To me, this is an overdue venture into the kernel realm. Unlike what I usually publish, it's an example full of experiments and comments about the impractical and "this is the way to do." This is the absolute minimum in terms of functionality and actual "engineering" since most of the week I was just grasping eBPF (see Resources). Hence the implementation here just tries to satisfy the criteria and not much else.

The proposed "answer" here answers to each bullet above as below:

• Each line of STDOUT logs the event as a JSON object, rest of logs are in STDERR in text format
• Detects multiple consecutive writes by the same PID
• Is fairly efficient
• Optionally kills the program on ptrace detection

See Details for more information.

Building

The prerequisites are the same as stated for a normal aya project:

• Packages: llvm
• Toolchains: both stable and nightly
• Components: rust-src on nightly
• Binary crates: bpf-linker

Building, and running are just as in any Cargo crate. Make sure you are priviledged before running the program:

sudo -E cargo run

Features

Given forbid_ptrace feature flag as below, program runs more eBPF code to warn about ptrace usage which currently disallows ALL the ptarce requests (use with caution as this potentially may block important operations depending on the kernel settings).

sudo -E cargo run --features=forbid_ptrace

Usage

As of now there are no options and this is basically a guide to shell scripting.

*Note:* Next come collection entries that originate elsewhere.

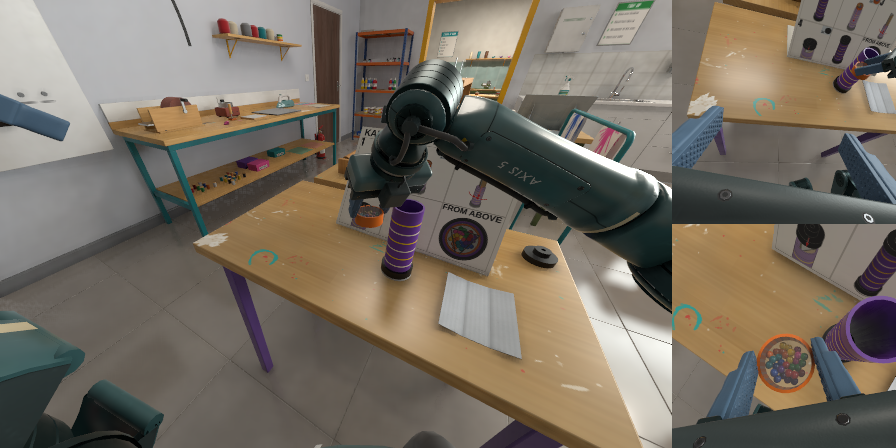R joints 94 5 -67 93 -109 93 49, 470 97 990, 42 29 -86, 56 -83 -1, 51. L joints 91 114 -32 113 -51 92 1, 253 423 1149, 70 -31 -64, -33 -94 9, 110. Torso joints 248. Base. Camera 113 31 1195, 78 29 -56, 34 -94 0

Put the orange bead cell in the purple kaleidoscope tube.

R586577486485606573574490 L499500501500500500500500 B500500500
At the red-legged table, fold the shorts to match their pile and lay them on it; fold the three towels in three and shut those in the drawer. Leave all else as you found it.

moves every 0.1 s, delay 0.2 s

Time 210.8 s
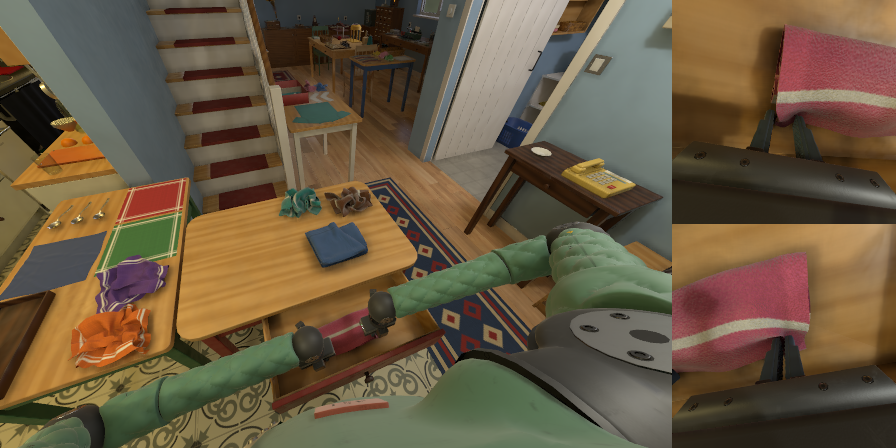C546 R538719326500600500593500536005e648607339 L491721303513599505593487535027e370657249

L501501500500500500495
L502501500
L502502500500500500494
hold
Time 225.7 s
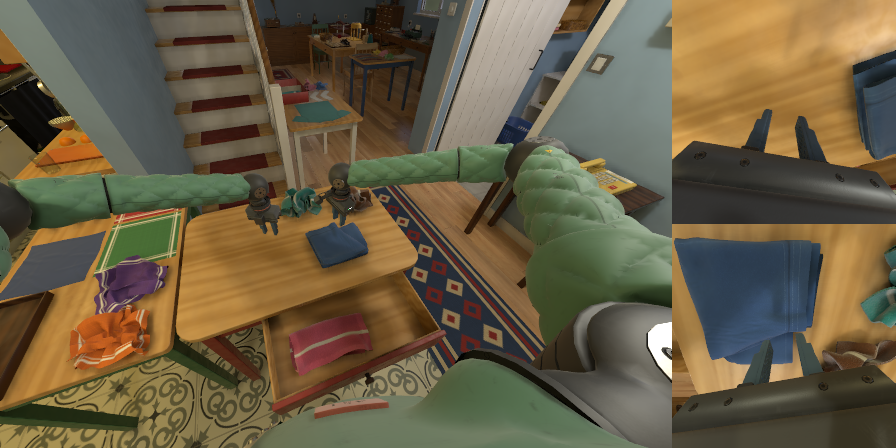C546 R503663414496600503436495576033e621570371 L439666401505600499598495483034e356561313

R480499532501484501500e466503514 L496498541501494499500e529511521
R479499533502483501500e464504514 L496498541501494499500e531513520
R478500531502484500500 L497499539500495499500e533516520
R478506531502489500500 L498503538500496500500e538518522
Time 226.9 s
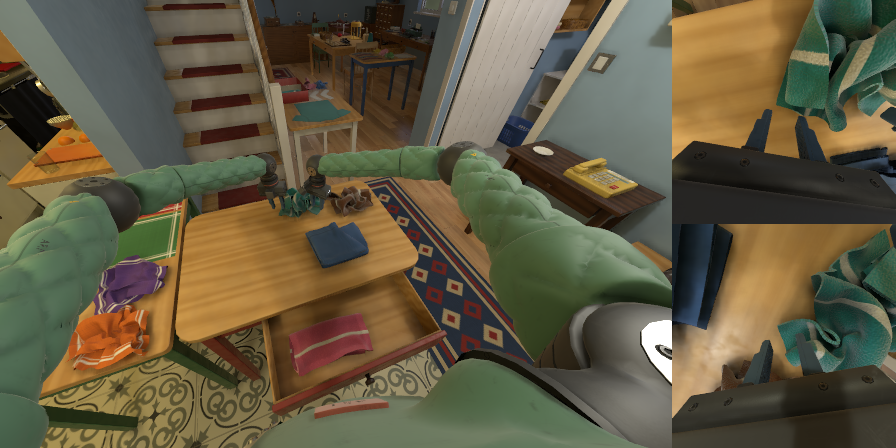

sudo -E cargo run --features=forbid_ptrace

To only see application logs (usage warnings, suspicious activities, errors, warnings and what it is doing), filter STDOUT (JSON output normal) and leave STDERR:

sudo -E cargo run >/dev/null
# example output:
# [WARN bpf_file_monitor_challenge] "/home/USER/somefile" is suspiciously active
# [ERROR bpf_file_monitor_challenge] ptrace is forbidden on this build. closing...
# [WARN bpf_file_monitor_challenge] ptrace detected, requesting immediate termination

To only see JSON values (for example for a UI) and ignore usage warnings and what not (filter STDERR and capture STDOUT):

sudo -E cargo run 2>/dev/null
# { timestamp: 1757870000.681105, path: "anon_inode:[pidfd]", comm: "systemd", pid: 1, tgid: 1, mode: 67207171 }
# { timestamp: 1757870000.681161, path: "/proc/1/fdinfo/47", comm: "systemd", pid: 1, tgid: 1, mode: 67141633 }
# { timestamp: 1757870000.681223, path: "/proc/617/cgroup", comm: "systemd", pid: 1, tgid: 1, mode: 67141633 }
# { timestamp: 1757870000.681264, path: "/proc/1/fdinfo/47", comm: "systemd", pid: 1, tgid: 1, mode: 67141633 }

You can mix and match between these commands and there are guides online on it. Finally, instead of /dev/null you can give a path to set each channel to a file for persistent logging. This is not advised as outputs are plenty and consume a lot of space.

License

With the exception of eBPF code, bpf-file-monitor-challenge is distributed under the terms of either the MIT license or the Apache License (version 2.0), at your option.

eBPF

All eBPF code is distributed under either the terms of the GNU General Public License, Version 2 or the MIT license, at your option.

Details

In this sections notes and else is written. There is no inherit value in knowing or repeating these notes. Regardless, here they are.

Configuration

As of now, this program does not have configurable settings. Whatever available to the user is at the start of main.rs. Watch that for details about how frequent and how many hits to the same file is "too much" for a suspect PID, what files are totally ignored and whether prints are in timestamp or boottime (that's the gist of user options).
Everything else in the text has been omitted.